A midfielder, he began playing at Stade Marocain and moved to Spain in 1957, where he remained for the rest of his career. He totalled 210 games and 13 goals in La Liga and the Segunda División for Granada and Málaga, winning the latter title with both clubs. He also played eight international games for Morocco.

As a manager, he led six clubs in Spain's second division, including two spells at Málaga, a team he remained associated with into his 80s.

==Early life==
Ben Barek was born in Rabat, and first practiced football by kicking a ball at the Royal Palace of Rabat; his father was the chauffeur to King Mohammed V, and he was a childhood friend of the future Hassan II of Morocco.

==Club career==
===Stade Marocain===
Ben Barek began playing for Stade Marocain and gained the attention of France's A.S. Saint-Étienne, but his father forbade the teenager from moving. In 1956, the French and Spanish protectorates in Morocco ended, meaning that teams from the whole country played in the Botola; a good performance by Ben Barek in the formerly Spanish-ruled city of Tetuán earned him the attention of AD Ceuta, but he disliked what he saw of the Spanish club and held out in the hopes of attracting a bigger suitor.

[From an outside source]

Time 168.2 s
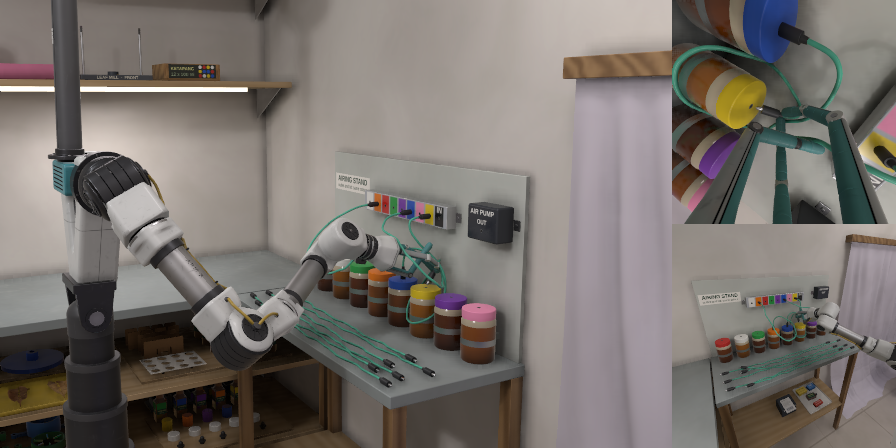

In his next game after his Tetuán exploits, Ben Barek played in a local derby against Fath Union Sport, whose team included the former Atlético Madrid player and national celebrity Larbi Benbarek. Benbarek, who was not related, introduced Ben Barek to directors from Granada CF of Spain's Segunda División, and personally convinced the young man's father to let him emigrate.

===Granada===
Ben Barek had no passport or documentation, but Granada urged the police of Tetuán to let him enter Spain. He scored twice on his debut in a friendly match against Club Recreativo Granada, including with his first touch, and earned a contract of 60,000 Spanish pesetas and a salary of 3,000 per month. Ben Barek earned promotion to La Liga in his first season at Granada, and helped keep them in the top flight a year later.

===Málaga===
According to the Spanish league's rules in 1958, teams could only have two foreigners, and only one of those could not be South American. Granada dealt with the retirement of goalkeeper Candi by signing Portugal international Carlos Gomes, thereby ending Ben Barek's future at the club. CD Málaga, whose president Julio Parres had businesses in Morocco, signed the player; he had previously been in negotiations for a 100,000 peseta contract with Real Murcia, who signed a different Moroccan instead. Ben Barek remained at Málaga for a decade, playing three seasons in La Liga and the remainder in the second tier.

==International career==
Ben Barek played eight games for the Morocco national football team, among them the 1962 FIFA World Cup qualifying playoffs against the Spain side of Alfredo Di Stéfano, Ferenc Puskás and Paco Gento. In the second game in Madrid, he scored the final goal of a 3–2 loss; he had been playing with an injured leg, but did not tell either his club or his national team so that he could still be paid.

==Coaching career==
Ben Barek began his coaching career with Atlético Malagueño, Málaga's reserve team, later going on to lead second-tier teams such as Deportivo Alavés. He was the director of the Morocco national team at the 1986 FIFA World Cup, where they were the first team from the Confederation of African Football to reach the second round.

During Ben Barek's spell with the Royal Moroccan Football Federation, Hassan II commissioned him to find young players in the kingdom. One player he discovered was Noureddine Naybet; then a right-winger, Ben Barek put him in defence during an injury emergency, and he went on to have a successful career in that position.

In the 1991–92 Segunda División, Ben Barek led Málaga to the playoff final, where they lost to nearby Cádiz CF, shortly before his club's dissolution. He then became a consultant for the reformed Málaga CF.

In May 2018, gate number 6 at La Rosaleda Stadium in Málaga was named after Ben Barek.